1. Mineral Matters, especially sand, clay, and not unfrequently fine spicula of glass derived from the glass pipette, &c.

2. Vegetable Matters.-In shallow pools, in rivers, reservoirs, and, in fact, all open waters, the microscopist seldom fails to find vegetable débris in the shape of dotted ducts, spiral vessels, parenchymatous cells, bits of cuticle with the hair still adhering, the down of seeds, roots of duckweed, bits of chara, &c. It depends on the amount as to what conclusions are to be drawn ; but this is certain, that a water showing these matters is not likely to be from a deep spring, but one over which the atmosphere more or less freely plays.

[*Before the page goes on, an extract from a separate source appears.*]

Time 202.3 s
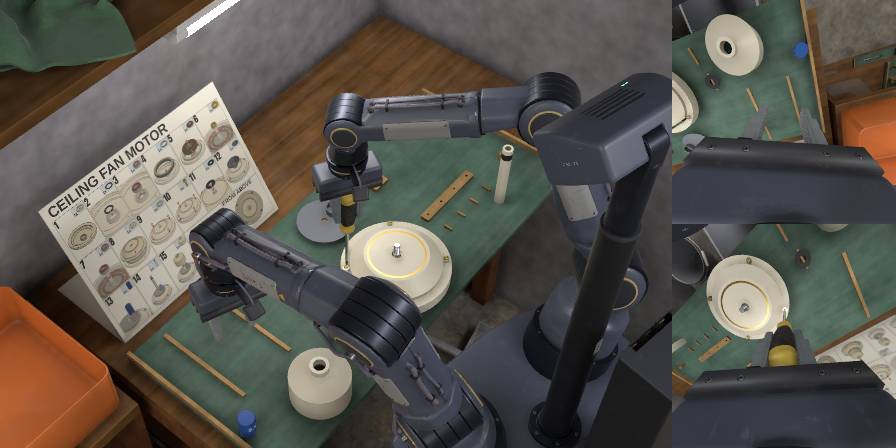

3. Dead Animal Matters-(a.) Purely Animal, such as hairs from domestic or wild animals, striped muscular tissue, the scales of moths, butterflies, or other lepidoptera, eggs of entozoa (which, of course, may, for aught we know, be living).

(b.) Human Débris.-Human hair, human epithelium. (c.) Manufactured Matters.-Wool, silk, &c. All animal matters, whether derived from insect, human, or domestic animal life cannot be considered a favourable indication; and even the presence of cotton, silk, hemp, and the like, though

* The common aniline violet ink answers very well.